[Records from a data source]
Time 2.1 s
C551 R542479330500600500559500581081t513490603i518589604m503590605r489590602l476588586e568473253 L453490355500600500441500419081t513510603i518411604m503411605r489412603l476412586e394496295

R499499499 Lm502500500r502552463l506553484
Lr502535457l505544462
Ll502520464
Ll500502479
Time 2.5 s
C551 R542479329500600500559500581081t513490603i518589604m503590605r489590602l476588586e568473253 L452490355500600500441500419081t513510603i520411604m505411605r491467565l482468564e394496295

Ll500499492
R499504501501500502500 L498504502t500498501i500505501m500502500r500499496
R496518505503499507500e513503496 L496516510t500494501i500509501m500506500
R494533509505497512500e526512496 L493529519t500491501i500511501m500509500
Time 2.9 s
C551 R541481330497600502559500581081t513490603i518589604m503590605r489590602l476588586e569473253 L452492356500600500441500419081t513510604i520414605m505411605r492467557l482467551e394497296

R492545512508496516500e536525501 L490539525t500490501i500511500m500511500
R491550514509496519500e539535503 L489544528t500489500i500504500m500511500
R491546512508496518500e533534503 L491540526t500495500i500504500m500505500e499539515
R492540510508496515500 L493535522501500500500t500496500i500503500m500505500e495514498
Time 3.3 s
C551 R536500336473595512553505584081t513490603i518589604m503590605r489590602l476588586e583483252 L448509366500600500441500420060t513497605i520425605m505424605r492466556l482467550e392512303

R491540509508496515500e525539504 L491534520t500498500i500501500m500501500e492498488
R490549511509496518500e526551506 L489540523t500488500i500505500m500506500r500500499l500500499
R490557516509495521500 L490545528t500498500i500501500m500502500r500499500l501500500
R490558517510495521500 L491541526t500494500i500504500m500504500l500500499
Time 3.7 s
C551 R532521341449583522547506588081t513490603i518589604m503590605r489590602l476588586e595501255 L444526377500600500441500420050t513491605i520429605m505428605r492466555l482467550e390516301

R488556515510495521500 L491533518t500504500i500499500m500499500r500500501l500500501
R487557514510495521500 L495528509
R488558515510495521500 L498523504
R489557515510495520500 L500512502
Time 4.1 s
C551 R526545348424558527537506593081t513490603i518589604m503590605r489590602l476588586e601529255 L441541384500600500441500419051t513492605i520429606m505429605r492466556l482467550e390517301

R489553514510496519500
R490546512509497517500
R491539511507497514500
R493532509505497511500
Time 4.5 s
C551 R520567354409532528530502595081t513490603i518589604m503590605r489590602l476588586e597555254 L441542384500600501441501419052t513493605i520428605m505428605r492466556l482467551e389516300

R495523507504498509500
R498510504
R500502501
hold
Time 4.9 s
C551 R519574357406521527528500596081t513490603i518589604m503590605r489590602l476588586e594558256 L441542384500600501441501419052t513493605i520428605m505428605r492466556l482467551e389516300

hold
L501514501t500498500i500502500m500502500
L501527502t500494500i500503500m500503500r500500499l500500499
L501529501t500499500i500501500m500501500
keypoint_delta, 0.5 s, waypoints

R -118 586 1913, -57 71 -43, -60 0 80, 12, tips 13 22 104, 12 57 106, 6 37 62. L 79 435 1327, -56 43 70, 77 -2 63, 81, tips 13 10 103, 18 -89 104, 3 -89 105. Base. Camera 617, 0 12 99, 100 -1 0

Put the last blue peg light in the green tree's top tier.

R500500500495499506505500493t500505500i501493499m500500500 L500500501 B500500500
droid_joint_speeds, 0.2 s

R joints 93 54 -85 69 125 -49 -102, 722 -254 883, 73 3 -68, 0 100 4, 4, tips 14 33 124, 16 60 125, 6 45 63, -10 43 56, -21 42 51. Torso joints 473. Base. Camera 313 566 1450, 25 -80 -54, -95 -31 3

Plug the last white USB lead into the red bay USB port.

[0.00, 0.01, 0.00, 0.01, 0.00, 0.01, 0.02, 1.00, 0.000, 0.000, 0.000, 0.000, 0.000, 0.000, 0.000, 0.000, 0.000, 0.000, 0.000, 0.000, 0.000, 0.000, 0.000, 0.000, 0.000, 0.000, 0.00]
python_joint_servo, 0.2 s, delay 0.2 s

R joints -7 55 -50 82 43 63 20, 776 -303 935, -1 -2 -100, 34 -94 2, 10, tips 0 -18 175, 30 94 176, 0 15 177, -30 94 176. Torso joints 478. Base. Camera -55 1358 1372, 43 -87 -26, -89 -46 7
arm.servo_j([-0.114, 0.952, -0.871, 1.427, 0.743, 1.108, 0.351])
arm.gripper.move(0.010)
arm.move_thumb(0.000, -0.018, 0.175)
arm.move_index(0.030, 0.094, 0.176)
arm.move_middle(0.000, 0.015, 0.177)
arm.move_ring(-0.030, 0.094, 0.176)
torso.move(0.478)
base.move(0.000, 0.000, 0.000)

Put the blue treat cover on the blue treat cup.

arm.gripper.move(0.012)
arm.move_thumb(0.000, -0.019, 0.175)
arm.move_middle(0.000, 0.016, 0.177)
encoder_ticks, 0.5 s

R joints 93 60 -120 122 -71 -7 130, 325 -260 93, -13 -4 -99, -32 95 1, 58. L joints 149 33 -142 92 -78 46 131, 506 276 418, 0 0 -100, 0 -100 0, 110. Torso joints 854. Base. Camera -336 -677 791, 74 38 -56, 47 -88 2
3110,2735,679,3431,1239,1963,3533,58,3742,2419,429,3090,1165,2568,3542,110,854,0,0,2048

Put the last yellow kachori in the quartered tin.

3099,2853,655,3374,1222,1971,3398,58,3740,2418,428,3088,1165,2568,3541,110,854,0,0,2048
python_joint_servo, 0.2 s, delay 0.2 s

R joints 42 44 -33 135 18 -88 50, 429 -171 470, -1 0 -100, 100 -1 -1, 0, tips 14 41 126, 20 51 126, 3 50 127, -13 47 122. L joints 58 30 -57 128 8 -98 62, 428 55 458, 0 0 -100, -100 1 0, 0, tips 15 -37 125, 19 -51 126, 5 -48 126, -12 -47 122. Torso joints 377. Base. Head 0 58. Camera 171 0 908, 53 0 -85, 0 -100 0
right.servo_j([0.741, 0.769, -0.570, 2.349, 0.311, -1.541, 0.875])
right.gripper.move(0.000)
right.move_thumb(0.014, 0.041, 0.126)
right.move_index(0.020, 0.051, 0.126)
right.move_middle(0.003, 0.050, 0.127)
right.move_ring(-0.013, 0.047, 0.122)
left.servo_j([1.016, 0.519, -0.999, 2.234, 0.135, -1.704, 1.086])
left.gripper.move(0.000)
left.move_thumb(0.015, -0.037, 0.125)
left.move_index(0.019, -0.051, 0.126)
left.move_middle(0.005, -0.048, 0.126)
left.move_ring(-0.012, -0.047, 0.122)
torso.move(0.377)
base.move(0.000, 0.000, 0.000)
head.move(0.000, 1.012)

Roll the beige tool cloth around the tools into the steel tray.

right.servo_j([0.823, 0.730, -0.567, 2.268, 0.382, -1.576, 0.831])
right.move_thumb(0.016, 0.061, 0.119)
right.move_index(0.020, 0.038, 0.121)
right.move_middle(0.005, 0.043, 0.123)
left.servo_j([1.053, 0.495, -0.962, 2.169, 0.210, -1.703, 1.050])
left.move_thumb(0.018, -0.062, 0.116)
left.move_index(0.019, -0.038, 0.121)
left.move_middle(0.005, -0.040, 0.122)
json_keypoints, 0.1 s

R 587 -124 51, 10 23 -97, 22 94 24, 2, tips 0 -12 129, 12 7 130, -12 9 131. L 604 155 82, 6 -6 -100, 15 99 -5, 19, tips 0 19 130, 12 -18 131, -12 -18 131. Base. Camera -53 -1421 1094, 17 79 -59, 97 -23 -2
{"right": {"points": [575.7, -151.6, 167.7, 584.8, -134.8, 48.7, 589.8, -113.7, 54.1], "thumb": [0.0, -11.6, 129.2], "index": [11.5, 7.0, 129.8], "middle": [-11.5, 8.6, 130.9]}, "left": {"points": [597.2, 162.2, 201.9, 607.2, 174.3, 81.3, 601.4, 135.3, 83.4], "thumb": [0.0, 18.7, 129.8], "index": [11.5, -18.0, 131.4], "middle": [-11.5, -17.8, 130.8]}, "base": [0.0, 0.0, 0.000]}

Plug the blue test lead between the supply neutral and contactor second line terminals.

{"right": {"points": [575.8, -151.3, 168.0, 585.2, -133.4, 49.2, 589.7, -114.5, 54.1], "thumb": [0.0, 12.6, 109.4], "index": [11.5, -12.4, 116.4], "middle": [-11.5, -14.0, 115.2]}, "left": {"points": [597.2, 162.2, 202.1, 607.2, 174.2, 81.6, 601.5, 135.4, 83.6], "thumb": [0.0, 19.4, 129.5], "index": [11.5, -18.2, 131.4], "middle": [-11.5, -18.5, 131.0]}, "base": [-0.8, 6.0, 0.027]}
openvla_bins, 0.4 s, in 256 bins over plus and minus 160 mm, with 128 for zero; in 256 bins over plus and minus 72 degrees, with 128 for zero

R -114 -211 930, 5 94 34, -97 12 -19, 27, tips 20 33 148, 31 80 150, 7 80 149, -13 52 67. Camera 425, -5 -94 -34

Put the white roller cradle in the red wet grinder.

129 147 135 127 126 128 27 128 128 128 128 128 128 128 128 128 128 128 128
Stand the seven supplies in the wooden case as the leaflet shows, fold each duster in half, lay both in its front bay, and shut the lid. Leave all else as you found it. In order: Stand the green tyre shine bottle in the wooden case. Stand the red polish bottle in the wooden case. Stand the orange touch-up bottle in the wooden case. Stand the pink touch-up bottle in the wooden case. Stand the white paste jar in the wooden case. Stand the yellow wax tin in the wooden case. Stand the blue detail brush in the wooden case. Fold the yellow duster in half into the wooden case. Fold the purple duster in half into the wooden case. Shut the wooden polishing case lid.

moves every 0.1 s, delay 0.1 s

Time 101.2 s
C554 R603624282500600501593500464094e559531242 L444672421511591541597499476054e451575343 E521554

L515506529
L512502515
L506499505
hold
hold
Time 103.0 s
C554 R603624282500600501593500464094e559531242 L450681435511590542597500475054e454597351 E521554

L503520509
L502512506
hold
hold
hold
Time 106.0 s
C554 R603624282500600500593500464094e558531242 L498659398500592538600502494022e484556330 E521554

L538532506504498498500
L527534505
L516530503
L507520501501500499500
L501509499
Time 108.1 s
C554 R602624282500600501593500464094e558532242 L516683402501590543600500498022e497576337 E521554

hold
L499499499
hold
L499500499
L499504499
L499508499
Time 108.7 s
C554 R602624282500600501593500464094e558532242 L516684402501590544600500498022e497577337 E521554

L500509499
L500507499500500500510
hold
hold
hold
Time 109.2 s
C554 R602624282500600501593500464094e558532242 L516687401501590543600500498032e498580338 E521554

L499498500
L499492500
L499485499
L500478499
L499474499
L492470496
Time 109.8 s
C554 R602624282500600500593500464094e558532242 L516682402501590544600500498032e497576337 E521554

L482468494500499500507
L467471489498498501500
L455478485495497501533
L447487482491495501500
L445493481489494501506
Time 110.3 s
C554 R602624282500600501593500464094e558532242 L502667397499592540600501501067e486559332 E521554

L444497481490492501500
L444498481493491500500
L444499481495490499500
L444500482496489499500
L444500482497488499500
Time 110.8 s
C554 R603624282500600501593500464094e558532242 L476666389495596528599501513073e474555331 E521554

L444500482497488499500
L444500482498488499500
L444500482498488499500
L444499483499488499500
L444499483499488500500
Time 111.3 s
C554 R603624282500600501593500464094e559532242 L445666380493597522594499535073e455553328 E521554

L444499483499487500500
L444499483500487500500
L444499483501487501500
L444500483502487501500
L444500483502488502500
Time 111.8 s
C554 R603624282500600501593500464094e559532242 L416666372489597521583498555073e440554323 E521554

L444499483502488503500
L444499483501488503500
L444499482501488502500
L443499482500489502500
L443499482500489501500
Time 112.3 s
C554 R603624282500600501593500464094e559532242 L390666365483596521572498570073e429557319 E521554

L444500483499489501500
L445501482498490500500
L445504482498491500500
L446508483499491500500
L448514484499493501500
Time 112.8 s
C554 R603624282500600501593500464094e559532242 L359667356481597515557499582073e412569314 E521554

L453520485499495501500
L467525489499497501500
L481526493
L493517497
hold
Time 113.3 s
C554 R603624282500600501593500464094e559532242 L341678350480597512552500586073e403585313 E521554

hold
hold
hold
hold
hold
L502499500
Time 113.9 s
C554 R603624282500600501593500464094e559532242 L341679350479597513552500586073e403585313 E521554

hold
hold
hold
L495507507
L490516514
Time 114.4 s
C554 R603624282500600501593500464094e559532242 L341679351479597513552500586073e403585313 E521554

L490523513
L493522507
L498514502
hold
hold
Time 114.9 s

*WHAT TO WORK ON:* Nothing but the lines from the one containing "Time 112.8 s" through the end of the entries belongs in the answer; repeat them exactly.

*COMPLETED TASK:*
Time 112.8 s
C554 R603624282500600501593500464094e559532242 L359667356481597515557499582073e412569314 E521554

L453520485499495501500
L467525489499497501500
L481526493
L493517497
hold
Time 113.3 s
C554 R603624282500600501593500464094e559532242 L341678350480597512552500586073e403585313 E521554

hold
hold
hold
hold
hold
L502499500
Time 113.9 s
C554 R603624282500600501593500464094e559532242 L341679350479597513552500586073e403585313 E521554

hold
hold
hold
L495507507
L490516514
Time 114.4 s
C554 R603624282500600501593500464094e559532242 L341679351479597513552500586073e403585313 E521554

L490523513
L493522507
L498514502
hold
hold
Time 114.9 s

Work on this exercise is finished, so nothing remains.